You can either use sbatch or srun to request for resources to run your program in cluster.

  1. sbatch

    The first option to run a program (eg, train or evaluate a deep learning model) is to use sbatch to send your job. Sbatch send your job in the priority queue and your code will continue to run even if you lose connection with cluster for some reason.

    There is an example of sbatch file:

    #!/bin/bash --login
    #SBATCH -N 1
    ##SBATCH --array=1-5  # uncomment to repeat the task, \eg, if you want to run the same program for 5 times, you can use --array=1-5
    #SBATCH -J rloc
    #SBATCH -o slurm_log/%x.%3a.%A.out    # make sure the slurm_log folder exists
    #SBATCH -e slurm_log/%x.%3a.%A.err
    #SBATCH --time=5-0:00:00 # time, you'd better make job less than 24 hours therefore you get resources faster. You can split your job into smalle chunks if the total time is over 24 hours.
    #SBATCH --gpus=8            # or: --gres=gpu:v100:8 to specify the GPUs.
    ##SBATCH --constraint=[rtx2080ti|gtx1080ti|v100] # or use this line to specify the GPUS. Note: you either use this line and above line to specify GPUs, or you use single line: --gres=gpu:v100:8
    #SBATCH --gpus-per-node=8   # use gpu_wide. specify the node, only consider node with 8 GPUs. comment out if you do not need this constraint.
    #SBATCH --cpus-per-gpu=6 # cps-per-gpu can not be over 6, for fair use
    #SBATCH --mem-per-gpu=45G # can not be over 45G for fair use
    #SBATCH --mail-user=xxx@kaust.edu.sa    # send message to your email
    #SBATCH --mail-type=FAIL,TIME_LIMIT,TIME_LIMIT_90
    ##SBATCH -A conf-gpu-2020.11.23 # if you have additional QOS (that can give you higher priority for requesting resources, you can add it)
    #SBATCH --constraint=[ref_32T]  # use shared folder in v100s. this line can only be added if you request for 8 v100s node, and you want to use datasets in shared folder.
    
    # activate your conda env
    echo "Loading anaconda..."
    
    module purge
    module load gcc
    module load cuda/10.1.105
    
    conda activate deepgcn
    
    echo "...Anaconda env loaded"
    python -u examples/classification/train.py  --phase train --train_path /scratch/dragon/intel/lig/guocheng/data/deepgcn/modelnet40
    echo "...training function Done"
    

    Run sbatch train_ibex.sh then your job will be put in the queue. You can check your queue info by : squeue -u yourusername. You can check your job output and error through the file slurm_log/%x.%3a.%A.out and slurm_log/%x.%3a.%A.err.

    You can check the available GPUs by: gpu-usage --nodes|grep v100

    See KAUST IBEX offical doc for detailed information. See the IBEX Best Practice for the detailed configuration of best usage on IBEX.

  2. srun

    srun allow you to use cluster just like in terminal on your local machine. This is very useful when you want to debug your code. srun is convenient to use, however it will stop run when you lose connection with ibex. You need tmux to protect the node. When you lose connection, you can use tmux to login back into the node.

    You can also srun into your allocated node using: srun --jobid=yourjobid --pty bash To do that, you have to use Sbatch at first to query for resources and start your training there.
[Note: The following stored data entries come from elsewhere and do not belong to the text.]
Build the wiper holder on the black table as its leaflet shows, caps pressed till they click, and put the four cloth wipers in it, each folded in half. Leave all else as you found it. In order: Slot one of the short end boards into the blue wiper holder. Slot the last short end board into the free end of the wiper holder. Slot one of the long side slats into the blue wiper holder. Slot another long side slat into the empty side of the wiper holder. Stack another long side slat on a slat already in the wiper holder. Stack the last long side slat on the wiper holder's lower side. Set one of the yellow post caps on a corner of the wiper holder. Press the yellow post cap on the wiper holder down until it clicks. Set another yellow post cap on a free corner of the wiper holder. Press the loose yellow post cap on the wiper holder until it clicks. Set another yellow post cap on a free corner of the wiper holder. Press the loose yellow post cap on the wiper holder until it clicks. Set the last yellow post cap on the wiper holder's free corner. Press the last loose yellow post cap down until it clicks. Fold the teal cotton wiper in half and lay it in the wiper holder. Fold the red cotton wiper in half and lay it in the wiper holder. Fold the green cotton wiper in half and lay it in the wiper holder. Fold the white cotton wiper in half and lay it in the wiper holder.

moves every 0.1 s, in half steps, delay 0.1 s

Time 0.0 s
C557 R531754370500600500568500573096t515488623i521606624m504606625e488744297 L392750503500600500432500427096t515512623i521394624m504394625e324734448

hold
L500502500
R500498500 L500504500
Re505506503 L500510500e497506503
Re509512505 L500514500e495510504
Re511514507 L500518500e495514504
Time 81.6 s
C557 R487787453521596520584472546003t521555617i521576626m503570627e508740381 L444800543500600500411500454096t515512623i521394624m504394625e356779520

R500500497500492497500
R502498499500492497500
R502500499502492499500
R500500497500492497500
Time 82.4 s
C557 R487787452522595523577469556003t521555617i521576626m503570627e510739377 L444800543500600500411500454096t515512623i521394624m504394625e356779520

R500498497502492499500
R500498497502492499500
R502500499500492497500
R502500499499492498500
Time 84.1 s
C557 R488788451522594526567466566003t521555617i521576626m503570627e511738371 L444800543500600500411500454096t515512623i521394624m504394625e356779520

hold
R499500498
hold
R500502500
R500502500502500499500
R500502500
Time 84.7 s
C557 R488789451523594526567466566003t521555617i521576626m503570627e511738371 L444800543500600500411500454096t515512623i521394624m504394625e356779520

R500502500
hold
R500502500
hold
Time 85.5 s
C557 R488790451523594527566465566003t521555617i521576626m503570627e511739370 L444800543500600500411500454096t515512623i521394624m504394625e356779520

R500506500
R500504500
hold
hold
The srun is just used as a tube. After you srun into the node, you can check your mem usage using nvidia-smi, etc.

Use NodeCenter (IVUL-KAUST)

If you are the member of IVUL-KAUST, you can use the internal GPU cluster belonging to our group called NodeCenter. The usage of the NodeCenter is roughly the same of IBEX. However, you have to login into each node and request resources in each node.

Note: the time limit for a job is 12:00:00, so you must cut your job into small jobs (chunks) if the whole time is over 12 hours.